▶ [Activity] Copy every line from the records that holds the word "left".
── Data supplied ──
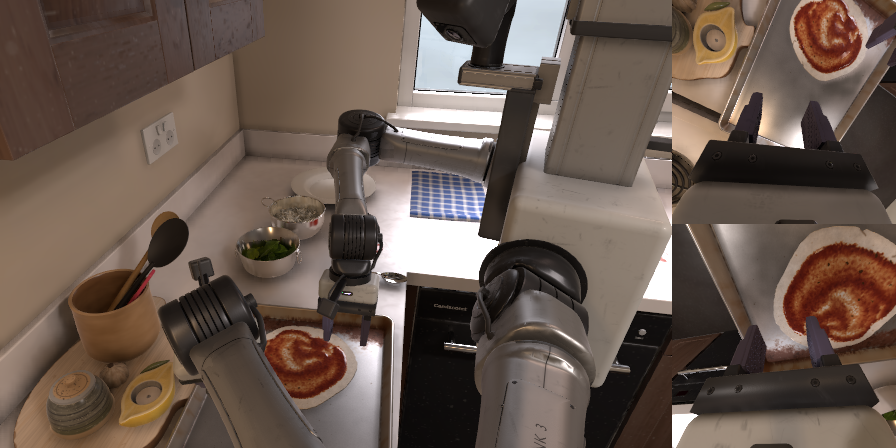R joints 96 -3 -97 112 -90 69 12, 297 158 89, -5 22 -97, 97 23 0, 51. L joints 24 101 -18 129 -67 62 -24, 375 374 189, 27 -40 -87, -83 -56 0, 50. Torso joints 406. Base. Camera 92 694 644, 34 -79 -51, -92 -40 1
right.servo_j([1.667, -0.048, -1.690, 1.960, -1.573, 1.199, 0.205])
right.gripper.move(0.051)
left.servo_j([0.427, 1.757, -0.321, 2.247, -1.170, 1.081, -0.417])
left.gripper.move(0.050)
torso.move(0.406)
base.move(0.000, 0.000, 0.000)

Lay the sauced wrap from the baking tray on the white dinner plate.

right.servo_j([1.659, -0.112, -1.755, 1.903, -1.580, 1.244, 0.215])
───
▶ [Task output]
left.servo_j([0.427, 1.757, -0.321, 2.247, -1.170, 1.081, -0.417])
left.gripper.move(0.050)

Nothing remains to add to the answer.